William Entriken says:

June 6, 2019 at 5:16 pm

Two additional cryptographic techniques can improve the proposed solution.

1) Time synchronization. By assuming that Timmy, Lassie, Apple and Ruth are communicating with low network latency, and that Timmy’s offline time drift is relatively low, then Timmy can encrypt and Ruth can decrypt using an additional side channel of information: current time. This removes the need for a seed since protection against seed predictability is not required.
2) Rainbow hashing. By applying hash^N(x), one value can produce many values and any of those values can be looked up by comparing to a final value.

New features:

1) New identifier every second, difficult to correlate.
2) No seed, minimize data transfer and deanonymizing risk.

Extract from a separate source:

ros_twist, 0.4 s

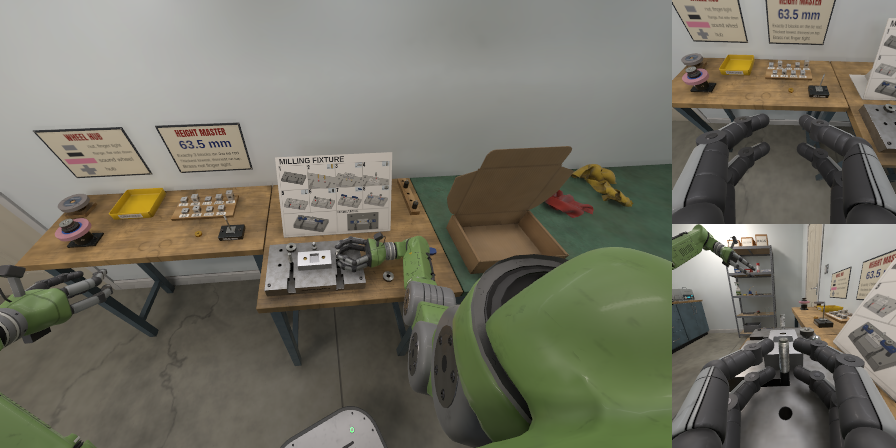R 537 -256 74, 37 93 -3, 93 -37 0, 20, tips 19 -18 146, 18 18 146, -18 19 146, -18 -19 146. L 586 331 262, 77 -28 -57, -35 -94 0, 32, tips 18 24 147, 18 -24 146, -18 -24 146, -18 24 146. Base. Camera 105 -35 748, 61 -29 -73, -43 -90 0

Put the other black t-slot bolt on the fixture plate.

Approximate implementation:

Assume parameter MAXIMUM_NETWORK_DELAY + MAXIMUM_TIME_DRIFT = 60

1) Timmy and Ruth agree on a UUID as the identifier.
2) Timmy and Ruth synchronously hash UUID once per second (i.e. hash(UUID), hash(hash(UUID)), …).
3) Every minute, Timmy and Ruth increment UUID.
4) Timmy sends hashed UUID and encrypted payload to Lassie and Apple. This is hash^N(UUID)
5) Ruth sends hash^60(UUID) to Apple
6) Apple calculates hash(UUID), hash^2(UUID), …, hash^60(UUID) of every hash in its database.
7) If match is found, proceed as per original article.
Eric says:

June 7, 2019 at 5:06 am

How does Timmy know he is lost? Ruth is looking for Timmy, but how does she get Timmy to broadcast with BLE if he is offline to receive Ruth’s message?
1. Noah O'Donoghue says:
  
  June 8, 2019 at 5:38 am
  
  Right, that’s what I was wondering. Does this mean that Lassie is reporting location for *every* apple device She encounters? Seems like a waste of energy…
Jim Cheetham says:

June 12, 2019 at 4:20 am

Lassie should report that she has seen a BLE broadcast, but shouldn’t send her own location with the announcement unless Apple responds and says that this particular event was under active watch (i.e. has been reported by Ruth).

We can also extend that; Lassie keeps a history of observed BLE broadcasts and their locations; and Apple can ask for a historical location, to answer Ruth’s question of “where was Timmy an hour ago?”